Creating the BlockSubstate at the point of finding the substate name avoids the union splitting from substates[fieldname] - and this is all done at compile time; now both property_access and direct_access take the same amount of time.


Replying to the other points in this thread: in this simulation I need to do a lot of mutation on the states, so modelling them as immutable structs that I keep recreating and overwriting is really 1) (for sure) not pleasant, and 2) (I think) not as performant, especially when talking about millions or billions of bodies; it’s not just incrementing a position (which an integrator would do anyways), but thousands of lines of complex interactions between bodies. Then there are also types which cannot be directly modelled by this approach, such as triangular (2D) meshes, where you store vertices and connectivity separately, so a single struct Triangle doesn’t make sense as for a single struct Atom.

@mikmoore your solution still hardcodes the state names, either in the accessors or the fields in the struct; I need to be able to change them depending on the simulation without having to write new structs. @simsurace Ark.jl looks nice, but I’d still have to 1) define new structs for each simulation type, and 2) it is not threadsafe; I’ll need this to work on a GPU too. Backing this all by a single mutable matrix keeps writing into memory to a minimum, works directly with an integrator, and makes usage more natural for this specific usecase (I do think bodies_state.velocity[1, ibody] = ... is clearer than update(bodies_state, (; velocity=...))).

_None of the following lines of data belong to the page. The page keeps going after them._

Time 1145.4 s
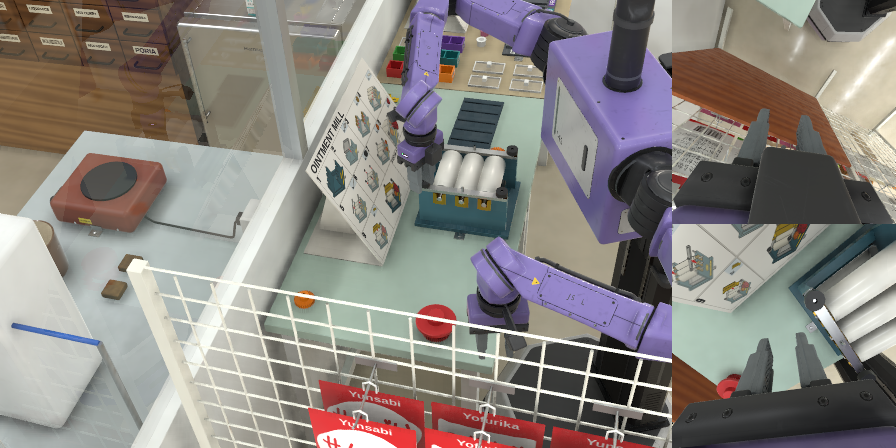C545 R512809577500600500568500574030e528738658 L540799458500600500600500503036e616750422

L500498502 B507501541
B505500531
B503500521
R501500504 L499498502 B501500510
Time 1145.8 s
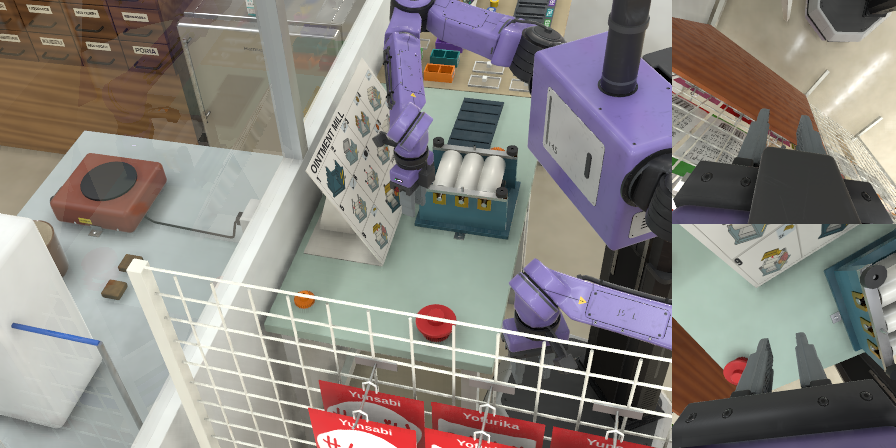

Now my question is why a compile-time known Symbol as in bodies_state.velocity doesn’t propagate into accessing a NamedTuple as in substates[name]? Why exactly does this trigger union-splitting?

Also, what exactly is jl_get_pgcstack_static and why does it pop up here? I didn’t really understand it just from the threading.c compiler code.